Tapi sekarang semua telah berubah. Tak ada Joanna lagi di sini, wanitanya telah pergi dengan secara sengaja meninggalkan luka yang begitu menyakitkan untuknya. Joanna memilih pergi bersama dua manusia berengsek yang begitu Aldrick benci bahkan hingga akhir hayatnya nanti.

Namun, Aldrick tak akan menyalahkan Joanna. Ia sangat sadar bahwa sikap pemberontakan dan penghianatan yang telah istrinya itu lakukan adalah buah dari akibat sikap buruk yang selama ini Aldrick lakukan pada wanita itu.
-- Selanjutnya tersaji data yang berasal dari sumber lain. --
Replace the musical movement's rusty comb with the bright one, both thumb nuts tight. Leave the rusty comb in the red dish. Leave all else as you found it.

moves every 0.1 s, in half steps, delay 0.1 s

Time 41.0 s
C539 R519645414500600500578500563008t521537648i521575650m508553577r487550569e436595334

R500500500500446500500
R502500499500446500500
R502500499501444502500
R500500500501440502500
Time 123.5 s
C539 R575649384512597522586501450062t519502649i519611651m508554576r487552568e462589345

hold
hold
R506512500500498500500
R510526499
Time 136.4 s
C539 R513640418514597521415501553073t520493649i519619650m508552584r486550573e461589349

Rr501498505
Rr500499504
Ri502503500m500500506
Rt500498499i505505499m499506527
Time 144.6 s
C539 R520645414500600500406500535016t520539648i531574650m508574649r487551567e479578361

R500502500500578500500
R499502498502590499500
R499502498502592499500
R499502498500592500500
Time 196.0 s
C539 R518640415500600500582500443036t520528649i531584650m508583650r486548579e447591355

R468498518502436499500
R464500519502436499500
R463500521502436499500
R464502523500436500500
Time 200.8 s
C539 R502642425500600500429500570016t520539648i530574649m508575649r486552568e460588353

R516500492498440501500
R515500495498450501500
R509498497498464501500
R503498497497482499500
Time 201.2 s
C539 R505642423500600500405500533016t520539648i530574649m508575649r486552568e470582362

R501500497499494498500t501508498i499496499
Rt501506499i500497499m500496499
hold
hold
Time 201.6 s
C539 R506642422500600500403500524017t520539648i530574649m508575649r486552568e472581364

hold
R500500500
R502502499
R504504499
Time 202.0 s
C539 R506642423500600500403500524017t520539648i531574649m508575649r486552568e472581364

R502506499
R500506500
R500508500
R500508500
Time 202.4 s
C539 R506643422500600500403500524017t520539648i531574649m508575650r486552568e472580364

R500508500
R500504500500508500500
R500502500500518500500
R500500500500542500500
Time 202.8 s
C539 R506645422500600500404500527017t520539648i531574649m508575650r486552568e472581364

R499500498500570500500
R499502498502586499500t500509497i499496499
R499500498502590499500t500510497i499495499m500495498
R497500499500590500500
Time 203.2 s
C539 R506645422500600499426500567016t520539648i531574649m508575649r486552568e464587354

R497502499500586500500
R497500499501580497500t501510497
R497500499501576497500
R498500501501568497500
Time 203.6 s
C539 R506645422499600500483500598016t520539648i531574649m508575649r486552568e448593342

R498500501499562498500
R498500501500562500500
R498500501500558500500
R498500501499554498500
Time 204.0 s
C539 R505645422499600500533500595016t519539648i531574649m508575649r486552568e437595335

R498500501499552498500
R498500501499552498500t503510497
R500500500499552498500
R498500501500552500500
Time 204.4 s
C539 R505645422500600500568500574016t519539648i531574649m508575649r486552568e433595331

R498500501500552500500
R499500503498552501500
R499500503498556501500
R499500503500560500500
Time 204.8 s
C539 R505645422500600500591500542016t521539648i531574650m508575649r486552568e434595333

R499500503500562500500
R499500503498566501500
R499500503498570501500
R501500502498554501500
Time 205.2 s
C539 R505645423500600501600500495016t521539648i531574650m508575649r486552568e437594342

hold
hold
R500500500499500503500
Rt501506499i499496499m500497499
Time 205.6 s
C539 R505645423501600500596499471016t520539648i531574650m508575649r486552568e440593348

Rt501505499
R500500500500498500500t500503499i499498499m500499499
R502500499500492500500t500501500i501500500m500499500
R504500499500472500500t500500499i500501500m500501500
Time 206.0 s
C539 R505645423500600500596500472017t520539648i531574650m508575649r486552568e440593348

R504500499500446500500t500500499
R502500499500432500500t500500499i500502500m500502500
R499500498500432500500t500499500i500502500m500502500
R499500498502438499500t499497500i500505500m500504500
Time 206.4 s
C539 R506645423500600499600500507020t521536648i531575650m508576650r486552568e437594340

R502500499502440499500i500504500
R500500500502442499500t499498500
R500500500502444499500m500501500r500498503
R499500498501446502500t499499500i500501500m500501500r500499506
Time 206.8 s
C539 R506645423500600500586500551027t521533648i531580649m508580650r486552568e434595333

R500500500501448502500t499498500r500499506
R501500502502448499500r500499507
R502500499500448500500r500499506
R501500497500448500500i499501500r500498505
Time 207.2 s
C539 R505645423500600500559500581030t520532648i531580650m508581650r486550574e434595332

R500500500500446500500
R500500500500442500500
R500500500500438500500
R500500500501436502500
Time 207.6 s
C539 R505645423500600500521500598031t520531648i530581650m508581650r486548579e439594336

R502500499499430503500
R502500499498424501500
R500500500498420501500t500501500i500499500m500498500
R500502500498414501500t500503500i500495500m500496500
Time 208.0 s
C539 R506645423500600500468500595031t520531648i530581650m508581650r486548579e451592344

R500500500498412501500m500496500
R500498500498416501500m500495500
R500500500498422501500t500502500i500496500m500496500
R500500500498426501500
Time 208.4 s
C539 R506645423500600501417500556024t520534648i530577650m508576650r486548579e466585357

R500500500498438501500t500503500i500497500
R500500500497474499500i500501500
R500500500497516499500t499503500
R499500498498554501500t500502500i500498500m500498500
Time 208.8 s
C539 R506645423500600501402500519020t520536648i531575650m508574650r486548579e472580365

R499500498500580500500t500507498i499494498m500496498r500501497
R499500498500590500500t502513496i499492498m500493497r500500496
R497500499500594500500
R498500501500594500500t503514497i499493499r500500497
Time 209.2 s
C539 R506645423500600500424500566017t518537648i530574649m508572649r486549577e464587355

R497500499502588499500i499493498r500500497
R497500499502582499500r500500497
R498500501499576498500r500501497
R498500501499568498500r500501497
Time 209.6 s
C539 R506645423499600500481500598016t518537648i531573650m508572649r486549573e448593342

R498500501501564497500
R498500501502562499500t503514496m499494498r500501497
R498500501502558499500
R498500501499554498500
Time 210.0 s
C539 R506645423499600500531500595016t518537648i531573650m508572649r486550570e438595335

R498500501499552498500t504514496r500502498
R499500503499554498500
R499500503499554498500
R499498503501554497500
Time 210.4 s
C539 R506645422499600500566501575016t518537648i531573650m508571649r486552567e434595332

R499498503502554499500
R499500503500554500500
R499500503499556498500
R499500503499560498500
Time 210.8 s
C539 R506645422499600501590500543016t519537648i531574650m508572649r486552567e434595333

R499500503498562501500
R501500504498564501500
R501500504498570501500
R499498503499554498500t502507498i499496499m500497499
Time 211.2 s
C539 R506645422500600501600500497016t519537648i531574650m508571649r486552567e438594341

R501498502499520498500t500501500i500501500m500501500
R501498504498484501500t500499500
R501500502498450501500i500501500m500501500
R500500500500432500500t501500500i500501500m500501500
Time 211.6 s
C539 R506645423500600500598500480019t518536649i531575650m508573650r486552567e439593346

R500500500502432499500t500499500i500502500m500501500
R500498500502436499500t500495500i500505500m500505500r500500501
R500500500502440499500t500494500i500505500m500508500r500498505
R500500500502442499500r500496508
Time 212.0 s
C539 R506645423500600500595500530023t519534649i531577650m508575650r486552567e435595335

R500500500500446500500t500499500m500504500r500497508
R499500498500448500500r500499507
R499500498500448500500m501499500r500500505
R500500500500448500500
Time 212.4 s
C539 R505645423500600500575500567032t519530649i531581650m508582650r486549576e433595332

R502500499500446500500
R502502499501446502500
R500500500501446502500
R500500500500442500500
Sosok Joanna terlalu naif untuk mampu mengimbangi kelicikan kedua manusia biadap tersebut.

Maka dari itu, Aldrick pastikan bahwa ia akan membawa wanitanya itu kembali. Akan ia jelaskan semua kesalahpahaman di antara mereka, sampai tak ada lagi ruang untuk sebuah keraguan. Kali ini tanpa paksaan, Aldrick akan meminta Joanna untuk memulai awal yang baru dengannya, mengajak istri terkasihnya untuk bersama-sama menciptakan berbagai kenangan manis.

Aldrick tak lagi suka melihat Joanna menangis. Ia tak lagi menyukai kala raut kesedihan menghiasi wajah cantik sang istri. Maka ia berjanji, hanya akan ada senyuman yang melengkung di bibir manis Joanna. Hanya akan ada kebahagian tanpa kesedihan, tak akan ia biarkan Joanna kembali menangis, terlebih dengan dirinya sebagai alasan.

Tapi sebelum itu, Aldrick perlu menghancurkan penghalang kebahagian itu terlebih dahulu. Ia perlu menghancurkan akar dari permasalahan ini.

Si berengsek Issak dan David. Akan Aldrick hancurkan mereka sampai pada titik terburuk dari yang mampu mereka bayangkan.

. . .

Kaki berbalut kain hitam formal tersebut melangkah dengan tegas melewati para maid dan anak buahnya yang berbaris rapi di sepanjang jalan dengan kepala tertunduk rendah, menyiratkan rasa hormat untuknya. Dibelakangnya diikuti oleh Niel-sang tangan kanan kepercayaannya.